The biggest problem these days is that certain market forces of computer traders, for example, can keep stock prices unreasonably high simply by buying stocks. There should be no logic behind the purchases.
And when there is no logic, stock prices will eventually come back down to Earth.
Take last Friday, for example. Dow Jones' industry average increased by about 600 points in the past trading hour. Why? Because it was the end of the month and professional fund managers were trying to save the face of their clients. So they pushed stocks up.
Did Fed chairman Jerome Powell help the market last Friday by indicating that he was ready to cut interest rates?
Yes, Powell helped. But it only helped a few minutes. Then, before the last trading hour, the stocks fell again. And it is only because professional traders need the market to go up that Friday losses have been reduced to just miserable or disastrous.
The problem with the market today is simple. No one knows how much the virus will spread and how much it will harm the global economy.
If American companies cannot obtain products and supplies from other countries and if they cannot sell their products worldwide due to restrictions imposed because of the virus, profits will suffer.
And the Fed and other central banks around the world can cut interest rates as much as they want and that won't help. The rate cuts will not get rid of the virus and the problems it causes.
If the Fed announced that it would give free money to researchers looking for a cure for viruses, it might be worth it.
Do you think the Fed will cut interest rates?
Absolutely. In fact, there could be rate cuts before this column is even printed.
And when rate cuts happen between Fed meetings, like a drop now, it would be both exciting and worrisome in the financial markets.
Exciting because the Fed and the other central banks are at work. Worried because they wouldn't make the cuts unless they thought something was really wrong.
But here's the problem. Because of what the stock market has just done, everyone expects the Fed to cut rates and do it aggressively. And when everyone expects something, it has less impact on the stock market.
Aside from trying to help the stock market, is there any justification for the interest rate cuts?

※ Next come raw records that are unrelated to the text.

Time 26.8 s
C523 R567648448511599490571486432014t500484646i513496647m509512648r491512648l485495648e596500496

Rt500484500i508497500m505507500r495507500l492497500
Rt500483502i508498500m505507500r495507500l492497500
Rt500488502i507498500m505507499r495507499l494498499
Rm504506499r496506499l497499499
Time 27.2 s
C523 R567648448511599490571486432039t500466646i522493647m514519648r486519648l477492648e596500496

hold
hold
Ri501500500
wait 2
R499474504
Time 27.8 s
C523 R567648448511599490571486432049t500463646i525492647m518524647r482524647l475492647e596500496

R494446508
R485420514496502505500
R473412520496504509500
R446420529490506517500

Not really. The economy seems to be doing well. Thanks to all of this, the Atlanta Federal Reserve's PIBNow forecast grew the US economy at an annual rate of 2.7% in the first quarter.

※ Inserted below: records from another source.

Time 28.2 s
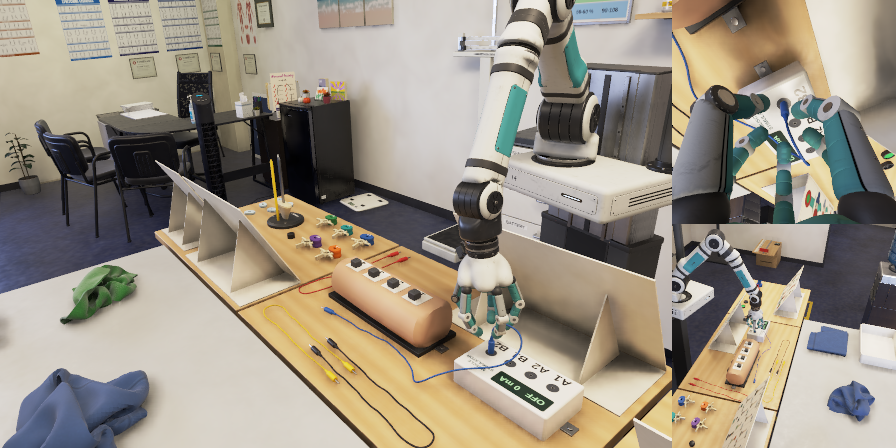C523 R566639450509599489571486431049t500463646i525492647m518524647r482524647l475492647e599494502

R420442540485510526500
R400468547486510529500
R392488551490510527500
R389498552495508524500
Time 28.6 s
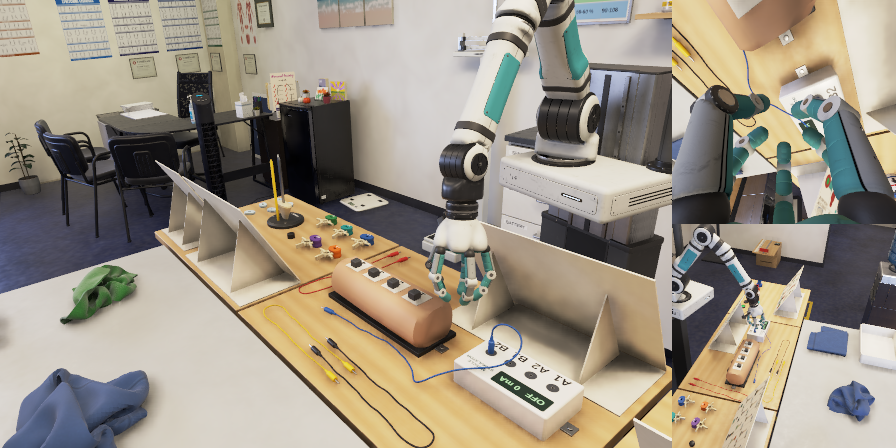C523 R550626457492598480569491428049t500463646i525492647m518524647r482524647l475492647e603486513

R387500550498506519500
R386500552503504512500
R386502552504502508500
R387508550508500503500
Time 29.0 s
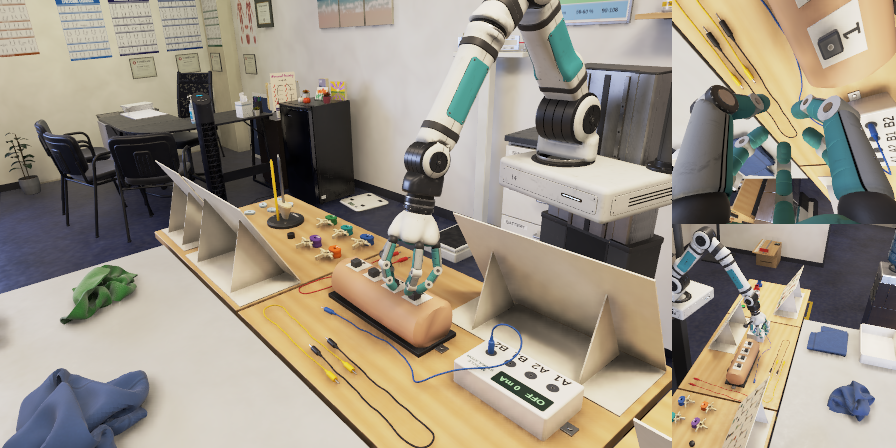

It'll probably go down. And some Wall Street companies predict that growth will be wiped out by the virus and that companies will not report any profit gains for the year.
So here's the problem: if the Fed cuts rates now, it will be able to cut them less later in the year, while cheaper borrowing costs could actually help businesses grow.
It’s like basketball. When you use all of your timeouts at the start of the game, you won't have them later when you really need them.